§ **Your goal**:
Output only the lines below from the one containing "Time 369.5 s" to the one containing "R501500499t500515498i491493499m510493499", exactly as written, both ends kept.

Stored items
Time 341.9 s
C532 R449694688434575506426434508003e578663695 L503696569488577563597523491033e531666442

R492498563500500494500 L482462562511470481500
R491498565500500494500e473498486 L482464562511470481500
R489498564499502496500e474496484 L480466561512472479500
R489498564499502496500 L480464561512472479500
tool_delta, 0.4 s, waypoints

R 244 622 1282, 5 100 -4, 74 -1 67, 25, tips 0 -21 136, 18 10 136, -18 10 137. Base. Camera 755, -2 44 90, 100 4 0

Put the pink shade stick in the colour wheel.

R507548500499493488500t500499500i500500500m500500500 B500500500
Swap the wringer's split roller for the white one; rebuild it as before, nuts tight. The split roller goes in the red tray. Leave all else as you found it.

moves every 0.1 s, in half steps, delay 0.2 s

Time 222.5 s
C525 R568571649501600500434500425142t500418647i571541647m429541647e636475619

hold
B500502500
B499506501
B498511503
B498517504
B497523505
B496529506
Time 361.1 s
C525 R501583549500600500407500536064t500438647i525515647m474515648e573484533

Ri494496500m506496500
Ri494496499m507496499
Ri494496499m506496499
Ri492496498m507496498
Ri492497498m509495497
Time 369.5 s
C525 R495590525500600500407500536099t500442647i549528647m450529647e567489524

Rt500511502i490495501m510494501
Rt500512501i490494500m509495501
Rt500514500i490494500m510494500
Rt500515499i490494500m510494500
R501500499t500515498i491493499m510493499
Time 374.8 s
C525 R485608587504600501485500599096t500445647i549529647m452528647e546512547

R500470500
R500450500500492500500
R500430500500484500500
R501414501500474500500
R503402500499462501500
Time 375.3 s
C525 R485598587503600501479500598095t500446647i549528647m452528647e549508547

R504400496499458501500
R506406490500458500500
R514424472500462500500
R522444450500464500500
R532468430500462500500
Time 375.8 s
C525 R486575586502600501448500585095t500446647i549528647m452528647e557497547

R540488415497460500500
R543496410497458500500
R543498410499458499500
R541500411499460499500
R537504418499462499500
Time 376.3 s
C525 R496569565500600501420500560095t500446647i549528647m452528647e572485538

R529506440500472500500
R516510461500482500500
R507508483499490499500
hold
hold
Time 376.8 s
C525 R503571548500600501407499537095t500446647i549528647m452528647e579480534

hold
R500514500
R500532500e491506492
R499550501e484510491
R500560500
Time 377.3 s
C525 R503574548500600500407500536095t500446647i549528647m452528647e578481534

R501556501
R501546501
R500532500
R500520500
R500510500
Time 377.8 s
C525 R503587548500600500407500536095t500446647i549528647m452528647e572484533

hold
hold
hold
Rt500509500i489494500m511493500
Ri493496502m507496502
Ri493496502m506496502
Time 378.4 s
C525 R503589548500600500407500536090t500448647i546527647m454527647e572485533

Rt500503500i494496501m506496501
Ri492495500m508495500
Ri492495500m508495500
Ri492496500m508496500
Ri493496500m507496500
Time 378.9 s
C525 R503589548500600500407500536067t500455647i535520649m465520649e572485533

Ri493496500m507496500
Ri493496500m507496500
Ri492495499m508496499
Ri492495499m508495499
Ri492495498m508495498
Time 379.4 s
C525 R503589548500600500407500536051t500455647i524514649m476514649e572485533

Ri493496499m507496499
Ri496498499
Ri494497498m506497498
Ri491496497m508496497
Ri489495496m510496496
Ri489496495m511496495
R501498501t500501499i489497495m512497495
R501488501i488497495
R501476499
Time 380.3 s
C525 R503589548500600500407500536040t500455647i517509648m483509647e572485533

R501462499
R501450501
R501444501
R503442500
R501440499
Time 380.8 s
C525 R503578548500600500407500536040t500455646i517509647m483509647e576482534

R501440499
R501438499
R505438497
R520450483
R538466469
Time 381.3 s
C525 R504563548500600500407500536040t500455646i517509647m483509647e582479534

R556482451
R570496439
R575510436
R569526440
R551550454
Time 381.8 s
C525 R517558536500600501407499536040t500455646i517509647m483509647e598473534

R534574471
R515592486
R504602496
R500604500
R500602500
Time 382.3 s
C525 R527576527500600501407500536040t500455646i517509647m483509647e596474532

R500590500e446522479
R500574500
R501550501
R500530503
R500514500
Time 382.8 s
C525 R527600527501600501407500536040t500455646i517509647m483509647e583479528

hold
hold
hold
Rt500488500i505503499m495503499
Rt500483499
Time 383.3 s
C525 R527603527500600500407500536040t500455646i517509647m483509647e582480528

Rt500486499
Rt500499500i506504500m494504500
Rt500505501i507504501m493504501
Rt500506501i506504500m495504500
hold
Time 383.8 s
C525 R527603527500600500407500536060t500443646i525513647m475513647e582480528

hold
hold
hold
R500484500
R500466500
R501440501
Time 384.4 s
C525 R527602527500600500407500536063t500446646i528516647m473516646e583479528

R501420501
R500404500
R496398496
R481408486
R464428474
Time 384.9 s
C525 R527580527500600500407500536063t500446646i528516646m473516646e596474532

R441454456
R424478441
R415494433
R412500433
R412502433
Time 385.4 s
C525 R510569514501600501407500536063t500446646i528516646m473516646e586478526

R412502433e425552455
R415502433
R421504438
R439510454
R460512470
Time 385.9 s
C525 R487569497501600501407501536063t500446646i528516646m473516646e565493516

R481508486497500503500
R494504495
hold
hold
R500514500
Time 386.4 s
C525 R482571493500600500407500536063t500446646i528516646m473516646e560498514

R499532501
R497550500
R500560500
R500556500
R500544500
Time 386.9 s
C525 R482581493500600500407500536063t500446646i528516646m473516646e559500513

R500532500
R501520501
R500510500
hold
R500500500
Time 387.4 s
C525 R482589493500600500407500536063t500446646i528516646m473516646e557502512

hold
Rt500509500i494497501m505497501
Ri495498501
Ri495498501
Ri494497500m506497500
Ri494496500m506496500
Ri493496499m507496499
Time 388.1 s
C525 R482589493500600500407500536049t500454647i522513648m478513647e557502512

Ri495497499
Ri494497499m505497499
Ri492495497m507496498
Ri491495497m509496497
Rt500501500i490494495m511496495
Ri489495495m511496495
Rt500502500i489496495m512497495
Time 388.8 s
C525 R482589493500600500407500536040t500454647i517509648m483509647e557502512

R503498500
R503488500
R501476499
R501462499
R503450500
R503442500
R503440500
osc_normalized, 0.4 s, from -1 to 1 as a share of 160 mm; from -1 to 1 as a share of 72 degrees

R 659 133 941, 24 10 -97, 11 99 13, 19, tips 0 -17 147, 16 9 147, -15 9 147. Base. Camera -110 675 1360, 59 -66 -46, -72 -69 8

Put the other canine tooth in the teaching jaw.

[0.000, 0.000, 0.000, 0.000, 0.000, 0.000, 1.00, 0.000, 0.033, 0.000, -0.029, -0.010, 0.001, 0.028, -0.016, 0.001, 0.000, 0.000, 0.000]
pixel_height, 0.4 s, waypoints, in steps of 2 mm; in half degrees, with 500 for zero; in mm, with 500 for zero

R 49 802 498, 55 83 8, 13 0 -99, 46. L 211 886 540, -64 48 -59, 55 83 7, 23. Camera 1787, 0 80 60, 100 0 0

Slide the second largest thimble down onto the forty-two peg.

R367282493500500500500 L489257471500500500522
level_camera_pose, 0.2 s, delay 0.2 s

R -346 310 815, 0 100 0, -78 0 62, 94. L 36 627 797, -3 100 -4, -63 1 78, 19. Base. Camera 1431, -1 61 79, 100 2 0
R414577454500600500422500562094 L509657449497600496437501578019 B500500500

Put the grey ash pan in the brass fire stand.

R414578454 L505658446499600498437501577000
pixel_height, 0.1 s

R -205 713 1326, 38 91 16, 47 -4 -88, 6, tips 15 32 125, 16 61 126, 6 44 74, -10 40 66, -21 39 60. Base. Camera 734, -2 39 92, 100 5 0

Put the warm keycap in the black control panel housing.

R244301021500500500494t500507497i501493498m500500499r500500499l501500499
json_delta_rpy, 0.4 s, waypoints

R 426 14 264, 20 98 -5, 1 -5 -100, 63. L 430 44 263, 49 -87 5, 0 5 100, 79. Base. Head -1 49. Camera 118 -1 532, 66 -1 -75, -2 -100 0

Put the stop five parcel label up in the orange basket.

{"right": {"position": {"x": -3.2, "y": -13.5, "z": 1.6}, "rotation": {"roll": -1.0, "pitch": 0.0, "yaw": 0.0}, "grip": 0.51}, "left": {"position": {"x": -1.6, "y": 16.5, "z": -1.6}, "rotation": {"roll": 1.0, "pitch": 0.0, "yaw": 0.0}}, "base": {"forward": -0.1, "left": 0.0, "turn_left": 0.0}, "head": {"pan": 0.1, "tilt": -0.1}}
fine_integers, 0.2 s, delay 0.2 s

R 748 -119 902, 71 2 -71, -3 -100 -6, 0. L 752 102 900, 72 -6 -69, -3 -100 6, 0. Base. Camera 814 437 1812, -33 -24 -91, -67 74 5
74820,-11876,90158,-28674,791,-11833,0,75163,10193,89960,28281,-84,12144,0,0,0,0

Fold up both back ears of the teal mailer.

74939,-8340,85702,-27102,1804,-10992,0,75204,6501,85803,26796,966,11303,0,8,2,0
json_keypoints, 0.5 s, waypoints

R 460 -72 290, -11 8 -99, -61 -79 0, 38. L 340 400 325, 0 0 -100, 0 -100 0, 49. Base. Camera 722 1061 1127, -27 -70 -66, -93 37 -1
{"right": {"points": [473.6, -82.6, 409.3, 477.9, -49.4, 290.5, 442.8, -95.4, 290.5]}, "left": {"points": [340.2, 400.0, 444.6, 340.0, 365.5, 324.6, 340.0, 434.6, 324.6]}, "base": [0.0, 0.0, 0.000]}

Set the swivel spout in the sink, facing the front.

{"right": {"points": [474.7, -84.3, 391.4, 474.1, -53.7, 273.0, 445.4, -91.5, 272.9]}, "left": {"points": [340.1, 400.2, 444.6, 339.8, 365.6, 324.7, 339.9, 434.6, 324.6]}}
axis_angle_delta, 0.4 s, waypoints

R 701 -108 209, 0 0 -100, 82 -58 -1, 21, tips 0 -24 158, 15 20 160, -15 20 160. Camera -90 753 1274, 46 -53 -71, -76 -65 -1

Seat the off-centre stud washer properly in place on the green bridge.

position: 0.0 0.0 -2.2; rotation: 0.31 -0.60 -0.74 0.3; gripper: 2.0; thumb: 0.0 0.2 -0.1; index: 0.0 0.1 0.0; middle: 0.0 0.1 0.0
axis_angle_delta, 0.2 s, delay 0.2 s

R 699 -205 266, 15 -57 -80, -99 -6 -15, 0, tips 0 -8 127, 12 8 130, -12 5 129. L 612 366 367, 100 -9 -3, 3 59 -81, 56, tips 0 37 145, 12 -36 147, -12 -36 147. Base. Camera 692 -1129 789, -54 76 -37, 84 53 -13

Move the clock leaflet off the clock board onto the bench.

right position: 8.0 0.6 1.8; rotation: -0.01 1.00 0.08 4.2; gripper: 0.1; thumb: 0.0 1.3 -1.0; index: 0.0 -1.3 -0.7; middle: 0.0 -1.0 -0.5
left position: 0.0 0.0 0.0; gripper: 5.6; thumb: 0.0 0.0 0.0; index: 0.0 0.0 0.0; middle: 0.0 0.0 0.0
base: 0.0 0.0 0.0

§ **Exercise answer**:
Time 369.5 s
C525 R495590525500600500407500536099t500442647i549528647m450529647e567489524

Rt500511502i490495501m510494501
Rt500512501i490494500m509495501
Rt500514500i490494500m510494500
Rt500515499i490494500m510494500
R501500499t500515498i491493499m510493499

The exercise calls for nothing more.